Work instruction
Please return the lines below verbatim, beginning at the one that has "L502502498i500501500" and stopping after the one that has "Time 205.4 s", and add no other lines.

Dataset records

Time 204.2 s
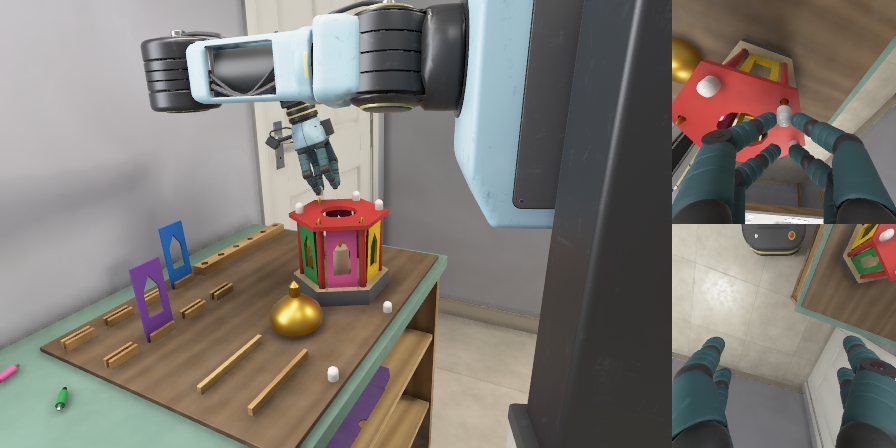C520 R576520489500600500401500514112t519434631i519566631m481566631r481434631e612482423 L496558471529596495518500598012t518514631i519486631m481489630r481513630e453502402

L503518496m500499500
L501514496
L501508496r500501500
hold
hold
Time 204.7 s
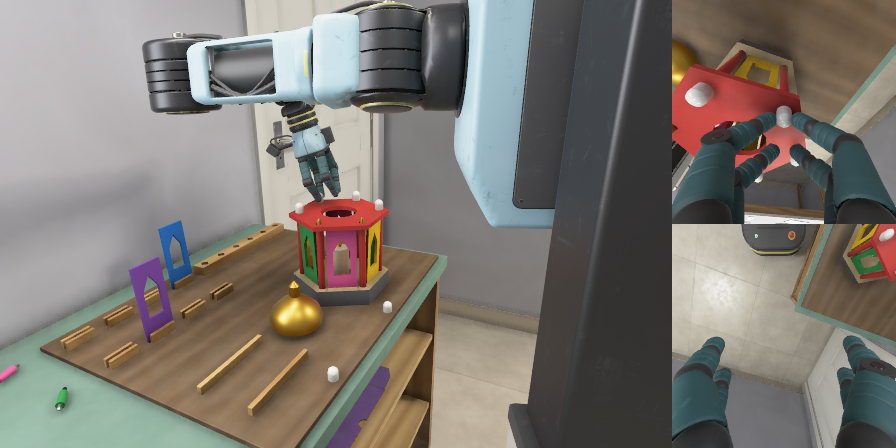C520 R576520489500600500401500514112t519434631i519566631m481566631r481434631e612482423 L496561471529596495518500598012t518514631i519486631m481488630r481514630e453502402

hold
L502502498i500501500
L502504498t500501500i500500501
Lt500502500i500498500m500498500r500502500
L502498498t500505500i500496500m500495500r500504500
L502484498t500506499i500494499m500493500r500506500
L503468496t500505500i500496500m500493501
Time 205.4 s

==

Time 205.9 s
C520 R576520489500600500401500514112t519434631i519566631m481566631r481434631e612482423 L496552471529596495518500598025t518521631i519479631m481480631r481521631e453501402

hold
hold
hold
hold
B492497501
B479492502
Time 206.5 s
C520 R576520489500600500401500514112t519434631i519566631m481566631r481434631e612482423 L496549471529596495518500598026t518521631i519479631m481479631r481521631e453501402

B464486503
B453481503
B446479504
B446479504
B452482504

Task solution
L502502498i500501500
L502504498t500501500i500500501
Lt500502500i500498500m500498500r500502500
L502498498t500505500i500496500m500495500r500504500
L502484498t500506499i500494499m500493500r500506500
L503468496t500505500i500496500m500493501
Time 205.4 s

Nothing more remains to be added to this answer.